Plain --sign bundles content and signature into a single (compressed, binary) object. For artifacts you usually want a detached signature instead, but --sign is the base operation.

What it does

gpg --sign compresses the input, signs it, and writes a single OpenPGP message containing both. gpg --verify or gpg --decrypt recovers and checks it. With --armor the output is text; --detach-sign and --clearsign are variants of the same signing operation.

Common usage

Terminal
gpg --sign message.txt          # -> message.txt.gpg (binary)
gpg --armor --sign message.txt   # -> message.txt.asc (text)
# verify and recover the original
gpg --decrypt message.txt.gpg > message.txt

Options

FlagWhat it does
--sign / -sSign and wrap the data inline
--armor / -aASCII-armor the signed output
--local-user <id> / -uSelect the signing key
--detach-sign / -bVariant: write a separate signature instead
--clearsignVariant: keep text readable with an inline signature

In CI

For distributing artifacts, prefer --detach-sign so consumers get the original file plus a small .sig.

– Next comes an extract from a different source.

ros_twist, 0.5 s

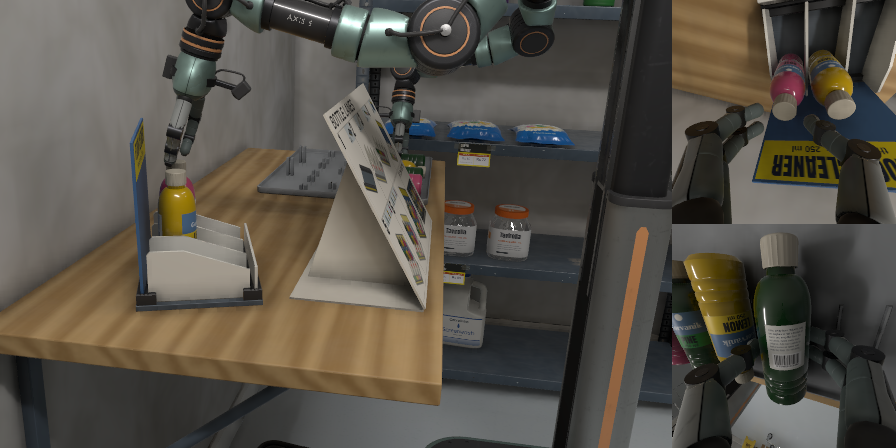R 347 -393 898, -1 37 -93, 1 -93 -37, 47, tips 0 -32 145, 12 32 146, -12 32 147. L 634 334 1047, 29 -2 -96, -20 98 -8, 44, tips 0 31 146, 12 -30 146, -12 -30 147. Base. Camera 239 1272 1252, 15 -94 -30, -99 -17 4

Use plain --sign only when you want one self-contained signed object. Either way, sign non-interactively with --batch --pinentry-mode loopback and a supplied passphrase.

Common errors in CI

"gpg: signing failed: Inappropriate ioctl for device" is the passphrase prompt with no TTY; switch to loopback pinentry. "gpg: no default secret key" means no signing key is configured; pass --local-user. To check a --sign output, use gpg --verify or gpg --decrypt; gpg --verify alone on a wrapped message reports the signature status.